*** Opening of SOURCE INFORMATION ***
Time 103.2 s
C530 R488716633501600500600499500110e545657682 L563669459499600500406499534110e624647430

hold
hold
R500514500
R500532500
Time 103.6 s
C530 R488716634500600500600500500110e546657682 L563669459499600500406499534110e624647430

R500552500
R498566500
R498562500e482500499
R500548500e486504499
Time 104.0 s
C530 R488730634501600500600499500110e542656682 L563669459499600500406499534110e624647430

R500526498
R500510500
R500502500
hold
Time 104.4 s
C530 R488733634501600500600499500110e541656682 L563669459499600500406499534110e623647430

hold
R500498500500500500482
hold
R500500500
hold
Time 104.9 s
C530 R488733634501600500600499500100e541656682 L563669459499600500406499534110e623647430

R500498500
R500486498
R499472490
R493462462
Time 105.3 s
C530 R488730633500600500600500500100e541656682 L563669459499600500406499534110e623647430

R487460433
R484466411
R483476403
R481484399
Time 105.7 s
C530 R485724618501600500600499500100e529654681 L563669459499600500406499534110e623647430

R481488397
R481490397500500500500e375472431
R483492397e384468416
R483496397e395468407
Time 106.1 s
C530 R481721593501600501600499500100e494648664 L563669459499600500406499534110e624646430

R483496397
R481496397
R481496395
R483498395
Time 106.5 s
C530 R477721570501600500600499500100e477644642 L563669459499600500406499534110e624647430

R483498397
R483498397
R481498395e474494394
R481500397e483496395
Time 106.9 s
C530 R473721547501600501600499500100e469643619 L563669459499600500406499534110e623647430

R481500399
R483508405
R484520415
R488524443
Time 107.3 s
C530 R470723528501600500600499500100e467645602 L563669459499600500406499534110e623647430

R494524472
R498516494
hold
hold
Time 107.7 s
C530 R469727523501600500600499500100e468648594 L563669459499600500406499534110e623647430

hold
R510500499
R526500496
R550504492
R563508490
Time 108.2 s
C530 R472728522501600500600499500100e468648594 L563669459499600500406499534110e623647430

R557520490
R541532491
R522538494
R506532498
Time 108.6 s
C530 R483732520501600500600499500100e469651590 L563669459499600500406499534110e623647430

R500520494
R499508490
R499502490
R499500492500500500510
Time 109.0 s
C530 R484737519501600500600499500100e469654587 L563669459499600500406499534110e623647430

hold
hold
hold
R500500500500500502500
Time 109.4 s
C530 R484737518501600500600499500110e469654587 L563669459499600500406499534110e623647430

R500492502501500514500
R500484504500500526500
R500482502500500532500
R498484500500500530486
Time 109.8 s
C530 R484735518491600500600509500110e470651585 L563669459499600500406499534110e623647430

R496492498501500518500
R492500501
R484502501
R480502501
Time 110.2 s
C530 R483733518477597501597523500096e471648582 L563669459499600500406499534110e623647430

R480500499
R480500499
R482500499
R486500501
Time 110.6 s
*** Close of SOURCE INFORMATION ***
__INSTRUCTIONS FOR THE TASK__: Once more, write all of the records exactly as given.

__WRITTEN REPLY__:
Time 103.2 s
C530 R488716633501600500600499500110e545657682 L563669459499600500406499534110e624647430

hold
hold
R500514500
R500532500
Time 103.6 s
C530 R488716634500600500600500500110e546657682 L563669459499600500406499534110e624647430

R500552500
R498566500
R498562500e482500499
R500548500e486504499
Time 104.0 s
C530 R488730634501600500600499500110e542656682 L563669459499600500406499534110e624647430

R500526498
R500510500
R500502500
hold
Time 104.4 s
C530 R488733634501600500600499500110e541656682 L563669459499600500406499534110e623647430

hold
R500498500500500500482
hold
R500500500
hold
Time 104.9 s
C530 R488733634501600500600499500100e541656682 L563669459499600500406499534110e623647430

R500498500
R500486498
R499472490
R493462462
Time 105.3 s
C530 R488730633500600500600500500100e541656682 L563669459499600500406499534110e623647430

R487460433
R484466411
R483476403
R481484399
Time 105.7 s
C530 R485724618501600500600499500100e529654681 L563669459499600500406499534110e623647430

R481488397
R481490397500500500500e375472431
R483492397e384468416
R483496397e395468407
Time 106.1 s
C530 R481721593501600501600499500100e494648664 L563669459499600500406499534110e624646430

R483496397
R481496397
R481496395
R483498395
Time 106.5 s
C530 R477721570501600500600499500100e477644642 L563669459499600500406499534110e624647430

R483498397
R483498397
R481498395e474494394
R481500397e483496395
Time 106.9 s
C530 R473721547501600501600499500100e469643619 L563669459499600500406499534110e623647430

R481500399
R483508405
R484520415
R488524443
Time 107.3 s
C530 R470723528501600500600499500100e467645602 L563669459499600500406499534110e623647430

R494524472
R498516494
hold
hold
Time 107.7 s
C530 R469727523501600500600499500100e468648594 L563669459499600500406499534110e623647430

hold
R510500499
R526500496
R550504492
R563508490
Time 108.2 s
C530 R472728522501600500600499500100e468648594 L563669459499600500406499534110e623647430

R557520490
R541532491
R522538494
R506532498
Time 108.6 s
C530 R483732520501600500600499500100e469651590 L563669459499600500406499534110e623647430

R500520494
R499508490
R499502490
R499500492500500500510
Time 109.0 s
C530 R484737519501600500600499500100e469654587 L563669459499600500406499534110e623647430

hold
hold
hold
R500500500500500502500
Time 109.4 s
C530 R484737518501600500600499500110e469654587 L563669459499600500406499534110e623647430

R500492502501500514500
R500484504500500526500
R500482502500500532500
R498484500500500530486
Time 109.8 s
C530 R484735518491600500600509500110e470651585 L563669459499600500406499534110e623647430

R496492498501500518500
R492500501
R484502501
R480502501
Time 110.2 s
C530 R483733518477597501597523500096e471648582 L563669459499600500406499534110e623647430

R480500499
R480500499
R482500499
R486500501
Time 110.6 s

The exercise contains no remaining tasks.